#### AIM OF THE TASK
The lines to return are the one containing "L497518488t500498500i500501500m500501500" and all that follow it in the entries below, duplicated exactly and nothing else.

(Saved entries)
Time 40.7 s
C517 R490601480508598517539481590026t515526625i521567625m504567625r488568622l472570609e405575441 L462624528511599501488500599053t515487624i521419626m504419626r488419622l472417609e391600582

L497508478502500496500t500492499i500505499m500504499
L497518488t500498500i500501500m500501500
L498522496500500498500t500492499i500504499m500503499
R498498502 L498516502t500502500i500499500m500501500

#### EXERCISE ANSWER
L497518488t500498500i500501500m500501500
L498522496500500498500t500492499i500504499m500503499
R498498502 L498516502t500502500i500499500m500501500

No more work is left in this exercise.